|Ben Heaton, Weslodge Saloon executive chef.|
I'm pretty excited because I am hanging out in Dubai this week, and some friends and I are going to pay a visit to Weslodge Saloon, the first foray into the Middle East by the popular Toronto-based restaurant group Icon Legacy, which has 10 restaurants back home.
I chatted recently with the 39-year-old executive chef Ben Heaton, a Yorkshire-born Canadian who arrived in the middle of March for the frantic launch process. He will leave Dubai at the end of April, when things are appropriately humming along, but return for several week sessions throughout the year.
"I really want to nurture and grow the restaurant here," he said. "It's like my baby."

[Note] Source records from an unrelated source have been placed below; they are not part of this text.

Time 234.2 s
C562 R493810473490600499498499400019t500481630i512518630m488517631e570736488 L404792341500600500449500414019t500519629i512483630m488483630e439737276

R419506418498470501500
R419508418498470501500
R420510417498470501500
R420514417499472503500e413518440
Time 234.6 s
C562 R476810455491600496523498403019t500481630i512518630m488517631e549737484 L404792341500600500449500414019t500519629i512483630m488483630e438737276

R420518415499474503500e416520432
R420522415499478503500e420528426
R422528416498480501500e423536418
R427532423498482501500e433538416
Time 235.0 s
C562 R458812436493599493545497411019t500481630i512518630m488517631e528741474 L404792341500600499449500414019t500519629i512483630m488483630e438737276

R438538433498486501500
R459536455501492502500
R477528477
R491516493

|Weslodge Saloon in Dubai's interior: note antlers.|
Weslodge opened its bright yellow doors in Toronto's King West neighbourhood in July 2012, with work on the JW Marriott Marquis location beginning months ago. The National has this great story with all the details about the 4,500 location, including the 68th-story view of the Burj Khalifa, the Deadwood-style feel and the massive grill - costing Dh220,000 and at four metres long, the biggest in the Middle East. There are going to be more eateries from Icon Legacy coming to the Emirates, which is something to look forward to.
Heaton did 500 interviews on a trip out in January, seeking out the best people from Dubai's top restaurants.

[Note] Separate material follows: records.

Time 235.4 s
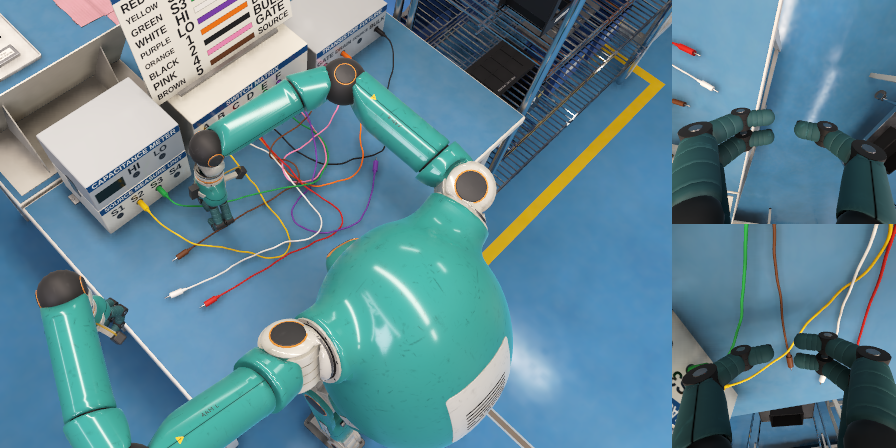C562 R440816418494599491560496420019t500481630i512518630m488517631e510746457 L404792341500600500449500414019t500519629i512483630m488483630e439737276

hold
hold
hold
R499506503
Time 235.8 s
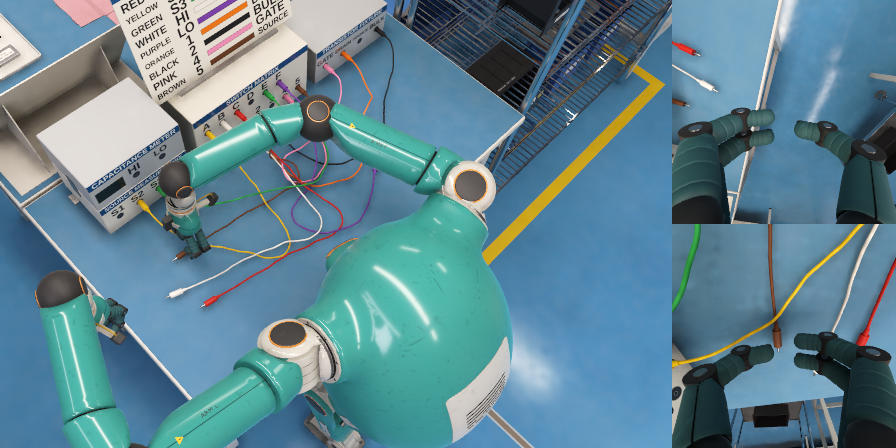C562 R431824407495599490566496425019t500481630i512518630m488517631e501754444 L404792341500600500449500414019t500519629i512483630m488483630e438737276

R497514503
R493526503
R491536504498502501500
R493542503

"It was really intense," he said. "I really was lucky in the people I brought on board here, we got some fantastic people back in the kitchen, from Qbara, Jean-Georges, Zuma."
A challenge unique to Dubai, for Heaton, was basically learning how source everything he needed from scratch.
One particular frustration was those small cups that restaurants use to serve their various sauces and dips.
"Finding kitchen equipment that fits our style in Toronto out here, like metal ramekins, they're really hard to find here," he said. "They'll have one on display, but it will take four to six weeks to get here."
Even in the lead-up to the restaurant's opening April 14 - he did finally find those ramekins, in Al Quoz - Heaton to get around the city. That included trying other hot eateries including The Maine, which is tucked away in the DoubleTree by Hilton Hotel Dubai Jumeirah Beach, and The Hide in Madinat Jumeirah.
One thing he's noticed - and appreciates - is the region's tendency to large group dining.
"I've noticed the dining scene it's a really sharing concept," he said. "It's not tables of two, like you see in Toronto, it's six, eight 10. I like really large tables."
Although Weslodge offers American dishes with a twist, it is now one of almost a dozen outlets in the UAE that has picked up on the Canadian poutine craze (Poutine: a French-fry based dish from Quebec that is traditionally covered in gravy and topped with cheese curds). Their version sounds interesting: twice-baked Russet potato fries topped with Bearnaise sauce (lemon juice, egg yolk and pepper), lobster bisque gravy, chives and tarragon.